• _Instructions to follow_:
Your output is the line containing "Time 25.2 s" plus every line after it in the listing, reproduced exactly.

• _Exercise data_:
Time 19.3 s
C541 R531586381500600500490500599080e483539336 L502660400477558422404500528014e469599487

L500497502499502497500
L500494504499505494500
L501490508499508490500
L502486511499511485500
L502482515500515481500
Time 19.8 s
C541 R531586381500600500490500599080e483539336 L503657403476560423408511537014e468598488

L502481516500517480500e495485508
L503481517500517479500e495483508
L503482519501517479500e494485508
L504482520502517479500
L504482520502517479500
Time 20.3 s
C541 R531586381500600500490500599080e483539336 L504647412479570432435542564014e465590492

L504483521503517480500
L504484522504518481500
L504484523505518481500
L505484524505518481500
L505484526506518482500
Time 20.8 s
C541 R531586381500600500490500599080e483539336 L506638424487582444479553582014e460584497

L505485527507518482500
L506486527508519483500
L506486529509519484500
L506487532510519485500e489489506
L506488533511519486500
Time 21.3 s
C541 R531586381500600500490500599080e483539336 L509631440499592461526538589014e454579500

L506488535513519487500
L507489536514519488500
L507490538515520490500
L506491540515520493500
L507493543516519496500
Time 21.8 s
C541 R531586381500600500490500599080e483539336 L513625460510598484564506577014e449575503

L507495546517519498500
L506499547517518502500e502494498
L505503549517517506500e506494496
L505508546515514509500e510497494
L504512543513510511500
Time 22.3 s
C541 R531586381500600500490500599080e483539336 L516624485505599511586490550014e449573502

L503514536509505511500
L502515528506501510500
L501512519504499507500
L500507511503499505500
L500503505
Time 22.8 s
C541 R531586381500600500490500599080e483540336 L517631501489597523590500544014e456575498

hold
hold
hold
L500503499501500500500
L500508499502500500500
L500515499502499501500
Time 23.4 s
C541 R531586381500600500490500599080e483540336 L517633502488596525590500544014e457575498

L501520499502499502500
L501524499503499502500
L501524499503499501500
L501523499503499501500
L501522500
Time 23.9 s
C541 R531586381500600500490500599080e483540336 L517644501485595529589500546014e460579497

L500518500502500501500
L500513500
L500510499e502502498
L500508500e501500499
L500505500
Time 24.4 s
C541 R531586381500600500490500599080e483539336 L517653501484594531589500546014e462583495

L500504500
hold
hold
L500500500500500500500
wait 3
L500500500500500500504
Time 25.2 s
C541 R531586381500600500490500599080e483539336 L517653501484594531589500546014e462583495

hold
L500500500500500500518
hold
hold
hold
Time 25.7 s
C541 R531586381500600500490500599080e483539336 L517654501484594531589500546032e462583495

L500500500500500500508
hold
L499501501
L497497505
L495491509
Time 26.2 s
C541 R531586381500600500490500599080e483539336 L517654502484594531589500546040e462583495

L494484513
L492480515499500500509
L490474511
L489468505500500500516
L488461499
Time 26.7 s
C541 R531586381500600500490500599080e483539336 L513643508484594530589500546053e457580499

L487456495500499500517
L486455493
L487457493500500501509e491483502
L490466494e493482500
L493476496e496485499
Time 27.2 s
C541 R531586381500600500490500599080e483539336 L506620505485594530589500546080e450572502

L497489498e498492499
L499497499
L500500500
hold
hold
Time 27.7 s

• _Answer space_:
Time 25.2 s
C541 R531586381500600500490500599080e483539336 L517653501484594531589500546014e462583495

hold
L500500500500500500518
hold
hold
hold
Time 25.7 s
C541 R531586381500600500490500599080e483539336 L517654501484594531589500546032e462583495

L500500500500500500508
hold
L499501501
L497497505
L495491509
Time 26.2 s
C541 R531586381500600500490500599080e483539336 L517654502484594531589500546040e462583495

L494484513
L492480515499500500509
L490474511
L489468505500500500516
L488461499
Time 26.7 s
C541 R531586381500600500490500599080e483539336 L513643508484594530589500546053e457580499

L487456495500499500517
L486455493
L487457493500500501509e491483502
L490466494e493482500
L493476496e496485499
Time 27.2 s
C541 R531586381500600500490500599080e483539336 L506620505485594530589500546080e450572502

L497489498e498492499
L499497499
L500500500
hold
hold
Time 27.7 s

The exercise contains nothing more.